MY NEIGHBORS THE YAMADAS (1999)

Tidak ada komentar
Lewat adaptasi manga Nono-chan ini Isao Takahata menciptakan salah satu film Ghibli dengan visual paling unik (selain The Tale of the Princess Kaguya yang juga garapannya) sekaligus paling ringan meski jauh dari yang terbaik. Daripada memberikan satu narasi panjang, Isao Takahata memilih untuk mengemas My Neighbors the Yamadas sebagai rangkaian sketsa. Tiap sketsa menggambarkan rangkuman kehidupan keluarga Yamada dengan judul-judul unik seperti "Father as Role Model" atau "Patriarchal Supremacy Restored". Kita diajak melihat betapa jenakanya keluarga Yamada yang terdiri dari lima orang: Takashi (ayah), Matsuko (ibu), Noboru (anak pertama), Nonoko (anak kedua) dan Shige (nenek). Tiap sketsa berdurasi pendek menghadirkan konflik dalam keseharian mereka. Tentu ada konflik, tapi yang ditampilkan oleh Takahata adalah konflik sederhana seperti berebut remote televisi, ketinggalan payung, anak yang hilang di mall, kisah pacar pertama, dan lain-lain. 

Setiap konflik dibalut dengan komedi quirky, membuatnya terasa ringan. Tapi dengan pengemasan dalam bentuk sketsa dan komedi kental tidak membuat film ini hanya menjadi sebuah sit-com. Ada drama yang hangat tentang keluarga serta berbagai sendi kehidupan sehari-hari. Bahkan meski begitu ringan, My Neighbors the Yamadas tidak jarang terasa filosofis dengan rangkaian kalimat puitis dan terkadang menggelitik setiap satu tema sketsa berakhir. Keseimbangan antara drama keluarga dan komedi adalah kunci keberhasilan film ini meski terkadang komedi terlalu menutupi sentuhan dramanya. Lelucon yang hadir tidak dipaksakan karena berupa momen menggelitik yang biasa hadir diantara keseharian kita, tentunya dikemas dengan hiperbolis demi menambah kelucuan. Sederhana dan begitu dekat dengan kehidupan penonton membuat komedinya bekerja dengan baik.
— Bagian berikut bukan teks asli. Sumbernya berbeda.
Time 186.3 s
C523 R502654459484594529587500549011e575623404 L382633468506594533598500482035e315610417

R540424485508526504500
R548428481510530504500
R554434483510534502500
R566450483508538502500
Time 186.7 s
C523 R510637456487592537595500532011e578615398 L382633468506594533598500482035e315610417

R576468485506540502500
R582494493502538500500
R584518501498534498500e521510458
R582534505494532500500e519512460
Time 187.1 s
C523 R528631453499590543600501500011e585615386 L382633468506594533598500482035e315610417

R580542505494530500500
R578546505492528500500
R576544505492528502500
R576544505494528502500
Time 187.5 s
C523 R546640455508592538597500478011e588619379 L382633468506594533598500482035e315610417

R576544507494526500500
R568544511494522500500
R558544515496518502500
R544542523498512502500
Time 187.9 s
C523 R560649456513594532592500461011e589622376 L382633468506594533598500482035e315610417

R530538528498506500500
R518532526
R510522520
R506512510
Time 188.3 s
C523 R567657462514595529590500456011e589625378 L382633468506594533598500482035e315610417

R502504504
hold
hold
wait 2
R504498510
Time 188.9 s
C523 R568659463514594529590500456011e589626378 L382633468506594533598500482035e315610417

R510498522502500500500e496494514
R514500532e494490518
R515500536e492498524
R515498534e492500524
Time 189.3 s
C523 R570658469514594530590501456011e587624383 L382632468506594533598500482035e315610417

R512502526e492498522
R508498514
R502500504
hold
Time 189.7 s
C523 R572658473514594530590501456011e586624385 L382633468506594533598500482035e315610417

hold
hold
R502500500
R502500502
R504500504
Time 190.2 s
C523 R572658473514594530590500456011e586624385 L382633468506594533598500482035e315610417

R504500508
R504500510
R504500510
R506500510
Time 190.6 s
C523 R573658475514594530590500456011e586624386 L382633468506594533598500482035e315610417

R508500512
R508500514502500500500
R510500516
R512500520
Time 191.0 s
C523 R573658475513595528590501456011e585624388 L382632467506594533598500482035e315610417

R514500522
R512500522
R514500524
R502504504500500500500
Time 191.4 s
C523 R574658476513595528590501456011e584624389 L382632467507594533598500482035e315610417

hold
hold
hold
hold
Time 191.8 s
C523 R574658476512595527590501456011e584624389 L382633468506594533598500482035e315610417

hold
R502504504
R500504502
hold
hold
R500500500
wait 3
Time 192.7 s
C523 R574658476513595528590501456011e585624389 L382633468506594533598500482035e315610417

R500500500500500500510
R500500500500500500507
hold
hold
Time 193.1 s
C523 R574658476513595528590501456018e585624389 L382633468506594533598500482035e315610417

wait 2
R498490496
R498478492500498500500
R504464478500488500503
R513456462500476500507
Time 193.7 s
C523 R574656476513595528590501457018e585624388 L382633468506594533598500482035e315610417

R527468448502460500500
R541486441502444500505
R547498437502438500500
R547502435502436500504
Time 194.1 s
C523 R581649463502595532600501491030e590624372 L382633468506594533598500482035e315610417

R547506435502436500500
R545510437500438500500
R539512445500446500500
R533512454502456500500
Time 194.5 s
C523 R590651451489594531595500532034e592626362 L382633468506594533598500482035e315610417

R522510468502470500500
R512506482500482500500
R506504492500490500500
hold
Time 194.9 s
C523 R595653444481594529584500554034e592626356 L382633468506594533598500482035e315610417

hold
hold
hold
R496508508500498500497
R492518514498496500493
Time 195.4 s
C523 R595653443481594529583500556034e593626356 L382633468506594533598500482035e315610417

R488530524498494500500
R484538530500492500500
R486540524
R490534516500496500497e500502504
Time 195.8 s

Jangan heran jika anda menemukan beberapa kejadian dalam film ini pernah anda alami sendiri.
Karakterisasi unik dan interaksi diantara mereka menjadi daya tarik yang selalu terasa segar. Takashi yang berusaha keras menjadi ayah terbaik, Matsuko yang selalu malas, Shige yang bermulut pedas sekaligus yang paling "kuat", Noboru dengan konflik usia remaja, sampai Nonoko yang termuda tapi di beberapa kesempatan justru tampak sebagai yang paling "normal" semuanya berjalan selaras, sebagaimana sebuah keluarga yang terdiri dari individu berbeda-beda tapi harus saling melengkapi. Mereka saling bertengkar, berbeda pendapat, tapi dibalik semua itu kita tahu bahwa mereka saling menyayangi. Perasaan itulah yang memberikan hati, menciptakan kehangatan bagi film ini. Isao Takahata sukses mengembalikan memori indah tentang betapa bahagianya suatu keluarga yang berkumpul bersama. Kebahagiaan sederhana yang bisa didapat meski hanya lewat tertawa bersama, makan bersama, atau bahkan saling berdebat. 
Simpel tapi imajinatif. Hal itu terpampang jelas dari bagaimana Isao Takahata mengemas cerita dan aspek visualnya. Bagi saya, keberhasilan mengemas cerita dengan konsep sederhana yang justru sering terlewatkan oleh observasi banyak orang sama imajinatifnya dengan sajian high concept. Visualnya sendiri terkesan begitu sederhana dengan pewarnaan ala cat air penuh warna lembut yang tidak penuh mengisi layar. Tapi di beberapa bagian, Isao Takahata juga menyempatkan diri untuk menampilkan kemeriahan seperti yang terlihat pada pembuka sekaligus penutup film ini. Meriah dan lagi-lagi imajinatif saat keindahan fantasi melebur dengan realisme kuat, menciptakan keindahan sureal penuh filosofi puitis. 

My Neighbors the Yamada bukannya tanpa kelemahan. Sketsa demi sketsanya memang menyenangkan diikuti, tapi bagi saya film ini tetap lebih cocok sebagai seria animasi dengan durasi 20-30 menit daripada film panjang 100 menit. Memang terasa hangat, tapi tidak ada kedalaman lebih yang bisa membuat saya tersentuh dengan drama keluarganya. Itulah kenapa film ini tidak bisa disejajarkan dengan sajian terbaik Ghibli, bahkan bagi Isao Takahata sendiri ini bukanlah yang terbaik. Tapi biarpun seperti itu, My Neighbors the Yamadas adalah tipikal film menyenangkan yang akan membuat tiap penontonnya dengan senang hati mengunjungi kembali keluarga Yamada dengan segala keunikan mereka dikala waktu senggang.